Studio album by Vaya Con Dios
- Released: September 1992
- Recorded: Jet Studios (Brussels)
- Genre: Soft rock, jazz-rock, blues
- Length: 42:50
- Label: Ariola Records
- Producer: Dani Klein

Vaya Con Dios chronology
| Night Owls (1990) | Time Flies (1992) | Roots and Wings (1995) |

= Time Flies (Vaya Con Dios album) =

Time Flies is the third studio album by Vaya Con Dios, who were at this point mostly a one-woman band. Even more than the previous albums, this is a melancholic album and is more blues and soul oriented. The reason for the theme is because Vaya Con Dios was mainly the partnership of Dani Klein and Dirk Schoufs and in 1991 the pair fell out badly. On 24 May 1991 Schoufs, who was only 29, died of a cocktail of medication, drugs and alcohol.

The album did very well in Europe, reaching number one in Switzerland and getting platinum certification in four countries, eventually proving to be the most successful Vaya Con Dios album.
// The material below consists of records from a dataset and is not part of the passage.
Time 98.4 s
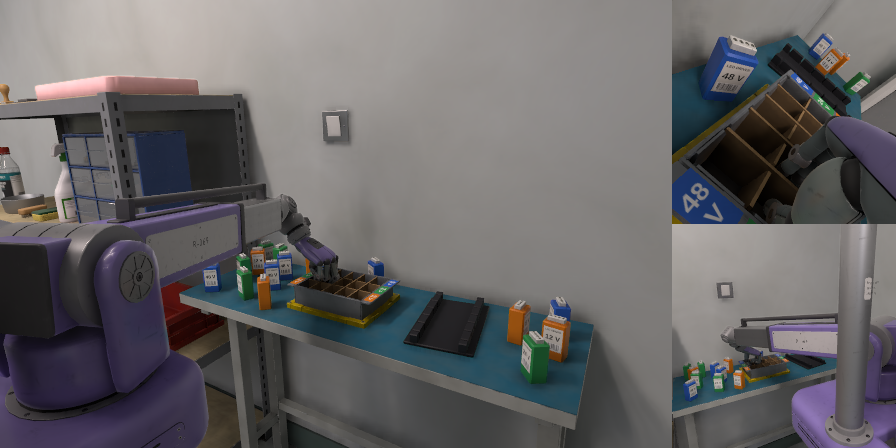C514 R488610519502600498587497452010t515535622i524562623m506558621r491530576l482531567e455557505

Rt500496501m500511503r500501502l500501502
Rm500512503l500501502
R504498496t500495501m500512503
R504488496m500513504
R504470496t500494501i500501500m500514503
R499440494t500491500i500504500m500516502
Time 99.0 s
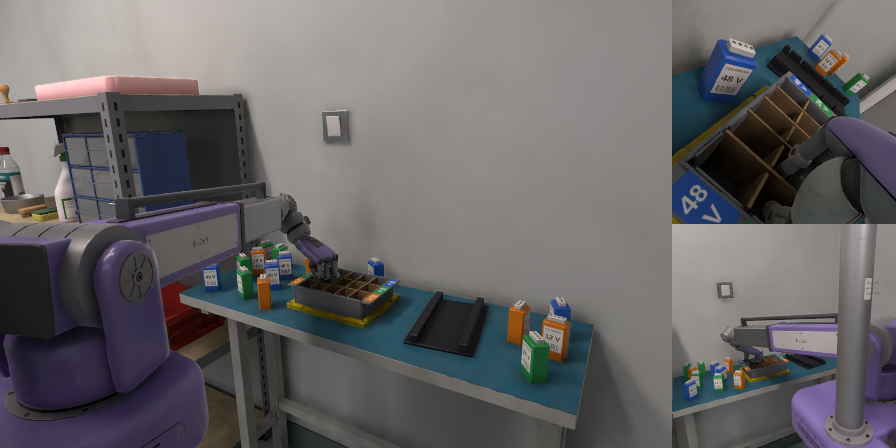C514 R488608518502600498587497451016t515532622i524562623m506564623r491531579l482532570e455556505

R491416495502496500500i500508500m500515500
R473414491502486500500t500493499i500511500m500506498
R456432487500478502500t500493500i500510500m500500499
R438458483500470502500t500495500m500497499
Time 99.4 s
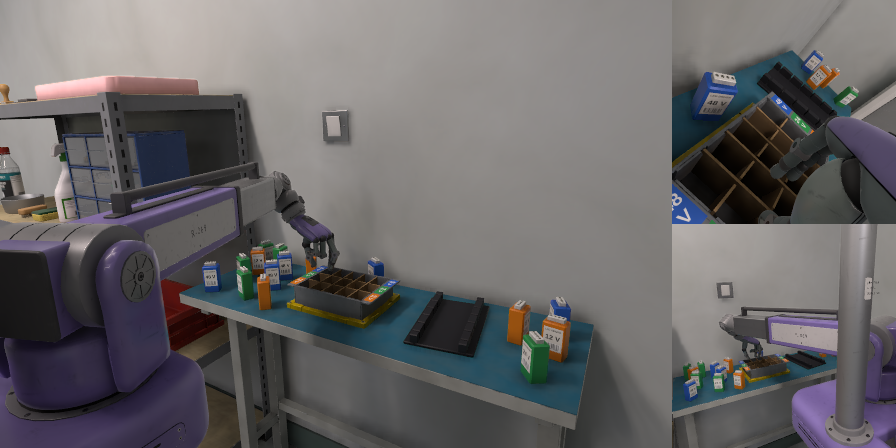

Time Flies was the first album by Vaya Con Dios which did not end with a song in French.

Professional ratings
Review scores
| Source | Rating |
| AllMusic | Star |
| Select | Star |

==Track listing==

| No. | Title | Length |
|---|---|---|
| 1. | "Time Flies" | 3:39 |
| 2. | "Forever Blue" | 3:58 |
| 3. | "Farewell Song" | 3:09 |
| 4. | "So Long Ago" | 2:55 |
| 5. | "Still a Man" | 3:36 |
| 6. | "Heading for a Fall" | 3:42 |
| 7. | "Mothers and Daughters" | 2:31 |
| 8. | "Listen" | 3:19 |
| 9. | "Bold and Untrue" | 3:08 |
| 10. | "Muddy Waters" | 3:17 |
| 11. | "For You" | 3:10 |
| 12. | "Brave Jane" | 3:16 |
| 13. | "At the Parallel" | 2:57 |

==Charts==

===Weekly charts===

| Chart (1992–1993) | Peak position |
|---|---|
| Austrian Albums (Ö3 Austria) | 4 |
| Dutch Albums (Album Top 100) | 1 |
| German Albums (Offizielle Top 100) | 9 |
| Hungarian Albums (MAHASZ) | 12 |
| Norwegian Albums (VG-lista) | 11 |
| Swedish Albums (Sverigetopplistan) | 13 |
| Swiss Albums (Schweizer Hitparade) | 1 |

===Year-end charts===

| Chart (1992) | Position |
|---|---|
| Dutch Albums (Album Top 100) | 24 |
| German Albums (Offizielle Top 100) | 93 |
| Swiss Albums (Schweizer Hitparade) | 34 |

| Chart (1993) | Position |
|---|---|
| Dutch Albums (Album Top 100) | 22 |
| German Albums (Offizielle Top 100) | 47 |
| Swiss Albums (Schweizer Hitparade) | 12 |

==Certifications and sales==

| Region | Certification | Certified units/sales |
| Austria (IFPI Austria) | Gold | 25,000^{*} |
| France | — | 50,000 |
| Germany (BVMI) | Platinum | 500,000^{^} |
| Netherlands (NVPI) | Platinum | 100,000^{^} |
| Norway (IFPI Norway) | Platinum | 50,000^{*} |
| Sweden (GLF) | Gold | 50,000^{^} |
| Switzerland (IFPI Switzerland) | 3× Platinum | 150,000^{^} |
Summaries
| Europe | — | 1,000,000 |
^{*} Sales figures based on certification alone. ^{^} Shipments figures based on certification alone.